Second, it is important to understand that, assuming Poiseuille flow, the changes in conductance of an airway are proportional to the square of the changes in luminal area (G = A2/8lμπ, where G is conductance, l is the length of the airway, μ is air viscosity, and A is area). Therefore, in the presence of smooth muscle-mediated airway constriction, smaller will be the initial airway caliber, smaller will be the change in conductance caused by any given airway dilation. In other words, based on this non-linear relationship between airway caliber and airflow conductance, interventions causing bronchoconstriction will tend to decrease distensibility, while the ones causing dilatation will tend to increase distensibility. In fact, when the data are reanalyzed in terms of normalized distensibility \(\left[ {\left( {{{1} \mathord{\left/ {\vphantom {{1} {G_{N} }}} \right. \kern-0pt} {G_{N} }}} \right)*{{\Delta G_{N} } \mathord{\left/ {\vphantom {{\Delta G_{N} } {\Delta P}}} \right. \kern-0pt} {\Delta P}}} \right]\) instead of distensibility (ΔGNP), the effect of mouse strain is preserved but the effect of methacholine is lost (Suppl. Figs. 3, 4).
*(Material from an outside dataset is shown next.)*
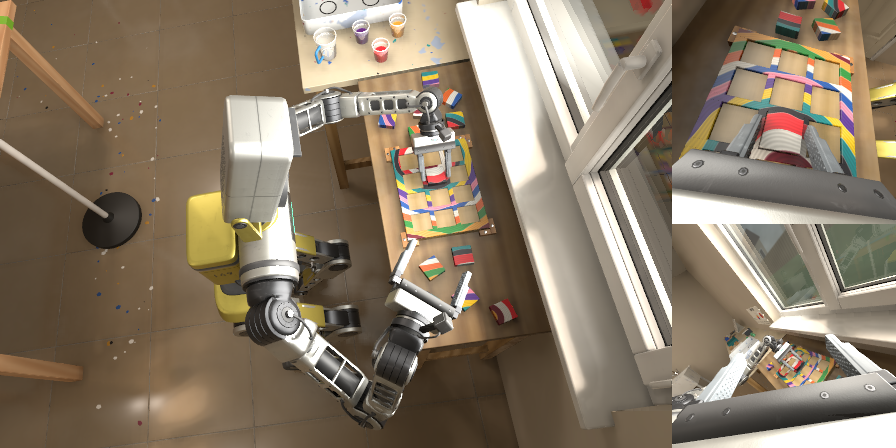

These confounding phenomena also have important implications. They imply that a change in distensibility does not always reflect a structural change in the mechanical properties of the airway wall, especially when it is triggered by a bronchoactive substance that either constricts or dilates airways. Nonetheless, airway distensibility was significantly decreased by methacholine in the present study. This result is consistent with Kelly and coworkers [13], showing that a bronchodilator drug actually exerted the opposite effect of methacholine in asthmatic individuals, effectively increasing airway distensibility. Kelly et al. [13] have also demonstrated that the effect of smooth muscle on airway distensibility is mainly perceived at low lung volumes (residual volume and FRC), which is about the range of lung volumes wherein airway distensibility was tested in the present study. This consistency between mice and humans regarding the contribution of smooth muscle reinforces the translational relevance of mouse studies on airway distensibility.

Conclusion

Airway distensibility can be measured quickly in mice using oscillometry. It can also be measured twice in the same mouse with high reproducibility. The method was used herein to compare airway distensibility between sexes and two mouse strains. Airways of BALB/c mice were more distensible than C57BL/6 mice, and sex also affected distensibility in a mouse strain-dependent manner. Interpreting the role of smooth muscle contraction on airway distensibility is not as straightforward. Yet, in the range of low lung volumes wherein it was measured in the present study, airway constriction induced by the contraction of smooth muscle decreased airway distensibility. The method is now ready to be used for monitoring the progression of alterations in the mechanical properties of the airway wall in mouse models of respiratory diseases, as well as for testing the efficacy of novel treatments that aim at preventing or reversing these alterations by acting on airway wall remodeling, surface tension, or smooth muscle contraction.